New models and features will be continuously updated.
SD Model | Text-to-Image | Image Variation | Inpainting | Depth-to-Image | ControlNet | T2I Adapter |
---|---|---|---|---|---|---|
1.5 | Inference | Training | N.A. | N.A. | N.A. | Inference | Training | Inference |
2.0 & 2.1 | Inference | Training | Inference | Training | Inference | Inference | N.A. | Inference | Training |
wukong | Inference | Training | N.A. | Inference | N.A. | N.A. | N.A. |
Although some combinations are not supported currently (due to the lack of checkpoints pretrained on the specific task and SD model), you can use the Model Conversion tool to convert the checkpoint (e.g. from HF) then adapt it to the existing pipelines (e.g. image variation pipeline with SD 1.5)
You may click the link in the table to access the running instructions directly.
For model performance, please refer to benchmark.
Our code is mainly developed and tested on Ascend 910 platforms with MindSpore framework. The compatible framework versions that are well-tested are listed as follows.
Ascend | MindSpore | CANN | driver | Python | MindONE |
---|---|---|---|---|---|
910 | 2.0 | 6.3 RC1 | 23.0.rc1 | 3.7.16 | master (4c33849) |
910 | 2.1 | 6.3 RC2 | 23.0.rc2 | 3.9.18 | master (4c33849) |
910* | 2.2.1 (20231124) | 7.1 | 23.0.rc3.6 | 3.7.16 | master (4c33849) |
For detailed instructions to install CANN and MindSpore, please refer to the official webpage MindSpore Installation.
Note: Running on other platforms (such as GPUs) and MindSpore versions may not be reliable.
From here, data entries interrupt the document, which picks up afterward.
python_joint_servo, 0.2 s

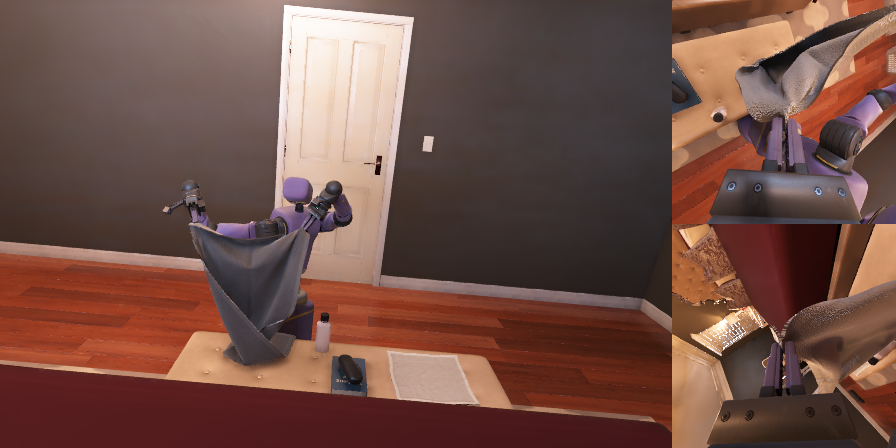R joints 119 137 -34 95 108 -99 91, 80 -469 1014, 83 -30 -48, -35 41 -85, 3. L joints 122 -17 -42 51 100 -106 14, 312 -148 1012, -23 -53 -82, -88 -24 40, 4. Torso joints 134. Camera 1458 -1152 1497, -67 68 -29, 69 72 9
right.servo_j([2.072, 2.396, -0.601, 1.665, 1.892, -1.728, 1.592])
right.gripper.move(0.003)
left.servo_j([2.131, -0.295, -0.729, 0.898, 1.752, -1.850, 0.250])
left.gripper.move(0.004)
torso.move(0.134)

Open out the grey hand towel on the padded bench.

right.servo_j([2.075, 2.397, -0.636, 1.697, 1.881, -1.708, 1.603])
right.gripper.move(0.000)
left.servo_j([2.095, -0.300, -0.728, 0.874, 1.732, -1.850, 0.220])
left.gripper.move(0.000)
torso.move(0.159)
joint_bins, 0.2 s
It's highly recommended to use the verified CANN and MindSpore versions. More compatible versions will be continuously updated.
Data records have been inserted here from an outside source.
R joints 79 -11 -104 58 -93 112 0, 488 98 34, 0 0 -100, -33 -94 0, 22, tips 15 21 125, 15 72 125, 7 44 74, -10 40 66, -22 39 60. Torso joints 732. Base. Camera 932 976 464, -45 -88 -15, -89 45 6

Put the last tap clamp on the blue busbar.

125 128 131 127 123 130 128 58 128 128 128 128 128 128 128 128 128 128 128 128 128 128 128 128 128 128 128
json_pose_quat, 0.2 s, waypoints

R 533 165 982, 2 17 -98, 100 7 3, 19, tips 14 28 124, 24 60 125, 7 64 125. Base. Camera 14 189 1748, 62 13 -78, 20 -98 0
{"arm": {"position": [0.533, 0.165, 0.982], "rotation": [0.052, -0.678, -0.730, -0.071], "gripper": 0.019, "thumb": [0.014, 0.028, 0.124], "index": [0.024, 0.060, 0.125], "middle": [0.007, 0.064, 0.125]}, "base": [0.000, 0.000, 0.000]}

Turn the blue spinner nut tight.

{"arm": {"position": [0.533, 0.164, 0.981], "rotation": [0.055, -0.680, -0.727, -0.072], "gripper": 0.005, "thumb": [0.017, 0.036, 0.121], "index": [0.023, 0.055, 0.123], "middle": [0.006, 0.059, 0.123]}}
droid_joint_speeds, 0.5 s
pip install -r requirements.txt
git clone https://github.com/mindspore-lab/mindone.git
cd mindone/examples/stable_diffusion_v2
This section describes the data format and protocol for diffusion model training.
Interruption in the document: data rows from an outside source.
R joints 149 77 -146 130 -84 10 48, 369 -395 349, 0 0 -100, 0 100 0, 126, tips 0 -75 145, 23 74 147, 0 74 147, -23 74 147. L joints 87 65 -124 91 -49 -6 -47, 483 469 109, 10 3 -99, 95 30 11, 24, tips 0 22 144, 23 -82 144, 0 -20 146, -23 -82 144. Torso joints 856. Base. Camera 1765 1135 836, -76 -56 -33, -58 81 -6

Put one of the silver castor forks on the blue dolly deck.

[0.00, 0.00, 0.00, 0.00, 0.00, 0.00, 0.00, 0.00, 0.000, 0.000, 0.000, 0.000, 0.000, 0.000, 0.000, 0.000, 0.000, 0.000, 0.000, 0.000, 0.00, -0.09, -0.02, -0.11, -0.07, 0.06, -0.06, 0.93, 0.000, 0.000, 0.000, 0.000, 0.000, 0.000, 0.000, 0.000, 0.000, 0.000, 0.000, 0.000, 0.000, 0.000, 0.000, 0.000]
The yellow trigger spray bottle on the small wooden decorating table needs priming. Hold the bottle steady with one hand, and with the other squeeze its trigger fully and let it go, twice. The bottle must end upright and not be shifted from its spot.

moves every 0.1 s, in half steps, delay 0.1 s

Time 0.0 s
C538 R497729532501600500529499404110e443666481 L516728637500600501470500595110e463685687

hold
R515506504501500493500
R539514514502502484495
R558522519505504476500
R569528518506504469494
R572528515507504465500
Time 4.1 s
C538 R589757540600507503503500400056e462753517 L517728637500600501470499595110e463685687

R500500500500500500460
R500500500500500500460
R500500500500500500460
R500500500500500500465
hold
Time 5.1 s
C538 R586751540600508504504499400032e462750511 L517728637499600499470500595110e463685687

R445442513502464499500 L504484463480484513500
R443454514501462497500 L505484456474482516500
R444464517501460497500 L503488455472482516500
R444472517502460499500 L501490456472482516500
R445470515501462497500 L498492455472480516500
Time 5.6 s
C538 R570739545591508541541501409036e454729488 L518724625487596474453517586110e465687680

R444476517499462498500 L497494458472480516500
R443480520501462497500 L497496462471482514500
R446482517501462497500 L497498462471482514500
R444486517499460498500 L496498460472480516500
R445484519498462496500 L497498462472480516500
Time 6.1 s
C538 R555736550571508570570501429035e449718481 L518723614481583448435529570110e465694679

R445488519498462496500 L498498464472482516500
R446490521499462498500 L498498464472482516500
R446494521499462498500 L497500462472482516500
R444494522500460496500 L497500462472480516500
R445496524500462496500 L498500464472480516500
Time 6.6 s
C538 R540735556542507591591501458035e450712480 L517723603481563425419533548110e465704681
The text-image pair dataset should be organized as follows.
data_path
├── img1.jpg
├── img2.jpg
├── img3.jpg
└── img_txt.csv
, where img_txt.csv
is the image-caption file annotated in the following format.
dir,text
img1.jpg,a cartoon character with a potted plant on his head
img2.jpg,a drawing of a green pokemon with red eyes
img3.jpg,a red and white ball with an angry look on its face
The first column is the image path related to the data_path
and the second column is the corresponding prompt.
For convenience, we have prepared two public text-image datasets obeying the above format.
- pokemon-blip-caption dataset, containing 833 pokemon-style images with BLIP-generated captions.
- Chinese-art blip caption dataset, containing 100 chinese art-style images with BLIP-generated captions.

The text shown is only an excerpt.